Genius of Bale gets Wales halfway to the World Cup

Ian King
Wales captina Gareth Bale scores against Austria

Gareth Bale fired two heavenly goals to send Wales to a World Cup play-off final, on an evening when an old master showed his class.


The story of Wales and the World Cup is littered with what ifs. Anfield 1977, and Joe Jordan’s punch. Cardiff Arms Park 1993, and Paul Bodin’s penalty rattling the Romania crossbar. And it’s easy to see how that sort of incident could impact upon the psyche of a team. Every time you get close to qualification, those moments start flickering across television screens again, names from the past, destined to haunt the present.

The clock has kept on ticking since their last qualification in 1958, 64 years now, and although their heroics at the Euro 2016 will live long in the memory and their Euro 2020 performance was primarily undone by a Denmark team that was a force of nature, it’s the World Cup finals that have continued to remain tantalisingly out of reach. Last time around, they were edged out of a play-off place by Ireland in their qualifying group, a huge disappointment.

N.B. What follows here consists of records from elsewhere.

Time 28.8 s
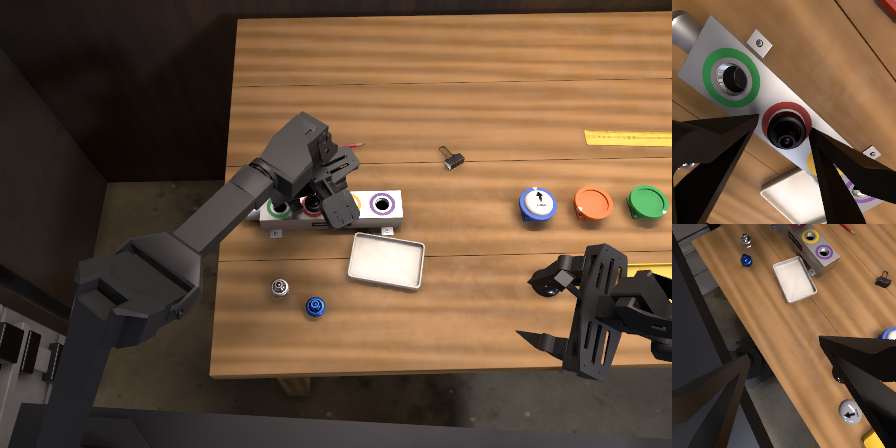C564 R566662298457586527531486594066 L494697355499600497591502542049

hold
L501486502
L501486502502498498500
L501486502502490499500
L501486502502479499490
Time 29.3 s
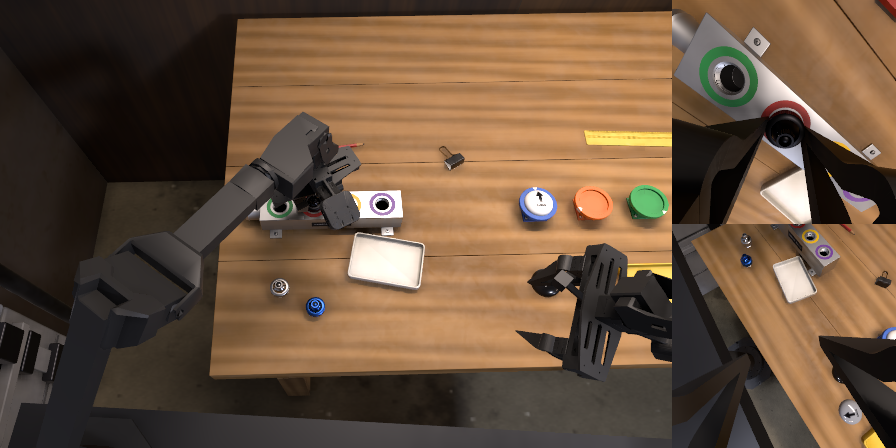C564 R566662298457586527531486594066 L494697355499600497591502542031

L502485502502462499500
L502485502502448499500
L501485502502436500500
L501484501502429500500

But the optimism that blossomed in France six years ago has never really been extinguished. The Wales national football team remains in a clearly better place than it was for years. Gareth Bale and Aaron Ramsey, the heartbeat of the team, may be coming towards the end of their playing careers, and this match might have been their final chance to play in a World Cup for their country. But new players, such as Neco Williams and Harry Wilson of Fulham, are also coming through. The future looks bright.

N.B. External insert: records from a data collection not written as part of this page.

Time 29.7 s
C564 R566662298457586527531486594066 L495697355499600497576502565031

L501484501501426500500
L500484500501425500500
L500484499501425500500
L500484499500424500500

On the one hand, this match was all or nothing. There were no second legs here, no away goals, no get-outs. By hook, crook, normal time, extra-time or penalties, this was going to be resolved tonight. But on the other, winning would only be half the story, and no-one even knows when the second half of this story will be told. 400 miles north of Cardiff, in Glasgow, Scotland were due to be playing their play-off semi-final against Ukraine, but circumstances have overtaken that match for now, so Scotland were playing Poland in a friendly match instead. But Wales went into the match knowing that winning would only edge them halfway to the finals.

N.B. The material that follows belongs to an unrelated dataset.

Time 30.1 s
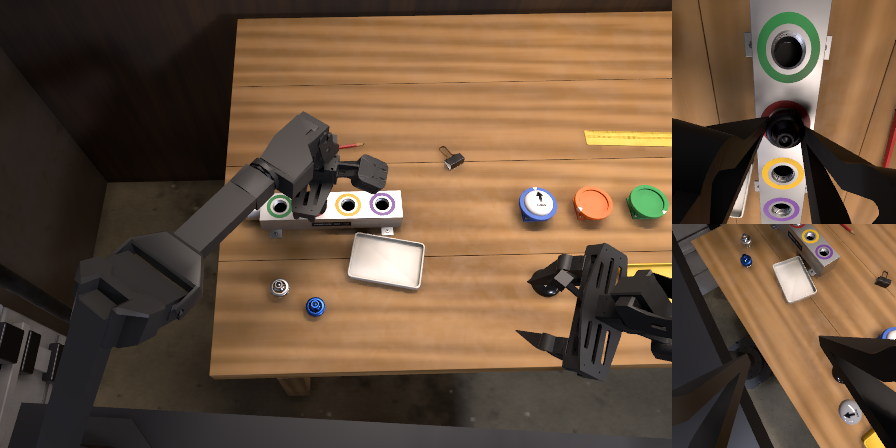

For more than 20 minutes a feeling of skittishness haunted Wales. Austria dominated possession, and almost took the lead after just four minutes when Christoph Baumgartner was released through the middle by Marcel Sabitzer, cutting through the Welsh central defence like a hot knife through butter, but under pressure from the Williams, Baumgartner’s finish evaded the touch of goalkeeper Wayne Hennessey but, as a whole country held its breath, thudded out off the crossbar and harmlessly away. Otherwise things were understandably scrappy, but of the two teams Austria seemed to settle into their rhythm quicker. The atmosphere inside the stadium, which had been febrile at kick-off, quietened, as Wales sat back, looking content to try to hit Austria on the break.

But this all turned on its head midway through the half, and there was a hint of inevitability about the fact that it should be the talisman whose place in the team was being discussed earlier in the week should step up and prove exactly why his name simply had to be on the team-sheet. From the moment that Harry Wilson was bumped off the ball on the right hand side of the Austrian penalty area, everybody inside the stadium knew that Gareth Bale would want the free-kick.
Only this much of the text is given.